Мечтая в юности сделаться «совестным судьёю», Гоголь вспоминал Капниста.
Кроме того, старый поэт был добр, ласков, внимателен, в его большом доме на берегу Псела, откуда с балкона открывались необозримые дали лугов, было не только просторно, но и свободно, легко: не стесняли ни положение, ни чин хозяина (Капнист был статский генерал), ни его прошлое. Здесь танцевали и пели, играли «Филемона и Бавкиду», отрывки из «Ябеды», из пьесок Василия Афанасьевича. В этом доме Никоша чувствовал себя защищённым – защищённым от мук самолюбия, от ущемлённой гордости, от придворности Кибинец, с которыми ему невольно приходилось сравнивать Обуховку.

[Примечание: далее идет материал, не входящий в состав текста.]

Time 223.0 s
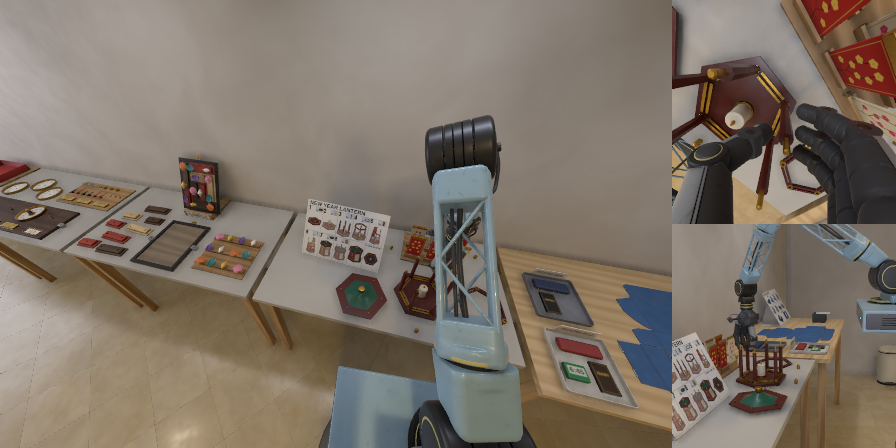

Под крышей кибинецкого дома кипели страсти, в Обуховке они тихо умирялись. Тут властвовала поэзия.
писал Капнист в стихотворении «Обуховка». Он называл Обуховку «обиталищем рая», и то на самом деле был рай, потому что ничто не возмущало мира, царившего меж её обитателями.
«Последние звуки Державина умолкнули, – вспоминал Гоголь в статье «В чём же наконец существо русской поэзии и в чём её особенность». –… от одного только Капниста послышался аромат истинно душевного чувства и какая-то особенная антологическая прелесть».

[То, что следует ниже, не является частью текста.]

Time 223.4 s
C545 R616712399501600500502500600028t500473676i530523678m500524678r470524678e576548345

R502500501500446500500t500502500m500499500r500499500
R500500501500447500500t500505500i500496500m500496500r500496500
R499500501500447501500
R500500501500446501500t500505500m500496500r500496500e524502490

В этом душевном чувстве не было мятежа, раскаяния по поводу прожитой жизни и спора с жизнию новой, заявляющей о своих правах. В нём преобладало равновесие, спокойствие и умеренность. «Умеренность! О друг небесный! Будь вечной спутницей моей!» – писал старый поэт.
5
Никоша научился говорить в три года: природа как бы замедлила его развитие, чтоб затем в короткий срок дать выплеснуться его силам. Первые годы он находился при маменьке, при своём младшем брате Иване, при сёстрах, при бабушке. Особенно любил он бабушку Татьяну Семёновну, которая жила в отдельном домике, стоящем поодаль от большого дома. Бабушка научила его рисовать, вышивать гарусом, она рассказывала ему о травах, которые висели у неё по стенам, о том, от чего какая трава лечит, от неё же услышал Гоголь и казацкие песни.

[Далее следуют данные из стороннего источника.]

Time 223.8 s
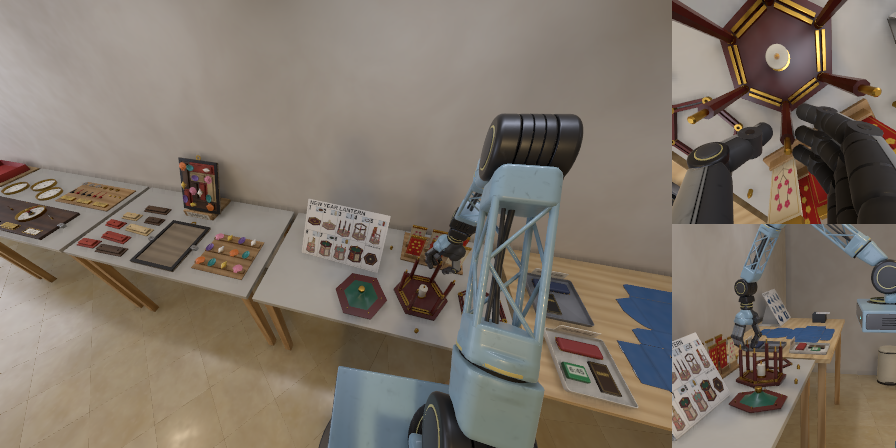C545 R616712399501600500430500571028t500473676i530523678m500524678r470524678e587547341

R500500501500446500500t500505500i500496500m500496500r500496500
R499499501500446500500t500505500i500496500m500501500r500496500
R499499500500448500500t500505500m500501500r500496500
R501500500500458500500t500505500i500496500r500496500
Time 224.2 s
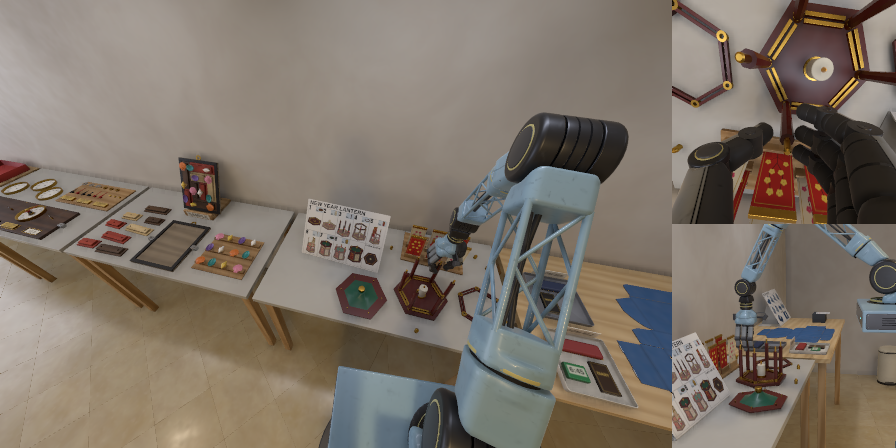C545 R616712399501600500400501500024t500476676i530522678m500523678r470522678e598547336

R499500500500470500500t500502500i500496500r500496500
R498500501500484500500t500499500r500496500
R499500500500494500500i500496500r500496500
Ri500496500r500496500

Песни были всякие – гульливые, прощальные, походные. Внучка славного Лизогуба слышала их от своей бабки и матери. Прошлое Татьяны Семёновны было ближе к прошлому Малороссии – вольной казацкой вольницы, когда сами обитатели этой земли гуляли по степи, как песня, не зная, где найдут себе смерть или бессмертие, Под гульливые песни хотелось плясать, они так и заставляли кружиться, что-то выделывать ногами и руками – всё тело отдавалось их задорным звукам, и легко, чисто делалось на душе. Походные звали в дорогу, манили в непостижимую умом даль, где скрывались, колыхаясь в высокой траве степи, казацкие шапки и пики. Но иным простором веяло на душу, когда запевала бабушка песню печальную, прощальную, оплакивающую, – лились у Никоши слёзы, жалел он безвестного чумака, умершего вдалеке от дома.
Никогда представлял себе дорогу в пустом поле, холмик земли над могилой и стоящую над ней одинокую калину. Куда девалась душа чумака, кто разговаривал с зозуленькой, почему они понимали язык друг друга? И куда звала эта бесконечная дорога, которая дороже казаку, чем родной дом, мать, жена, дети?
Песни пугали и манили, засасывала их сладкая печаль, их прилипчивая тоска, их необъяснимый зов. Почти в каждой песне казак уходил из дому. Он седлал коня, прощался с матерью, со старою нянькою, с сёстрами, с возлюбленной. Ничего не обещал он им – не обещал даже вернуться. Не стада, не земли, не богатство были нужны ему, а добрый коняка и сабля-панянка. И лишь когда проходило время, когда уже всё на родине оплакивали его, он возвращался. Возвращался, чтоб побыть ночь, приласкать молодую жену, поцеловать мать, потрепать детишек по головёнкам и снова сняться в путь.
– Соколоньку, сыну, чини мою волю, – просила его мать,
– Продай коня вороного, вернися до дому.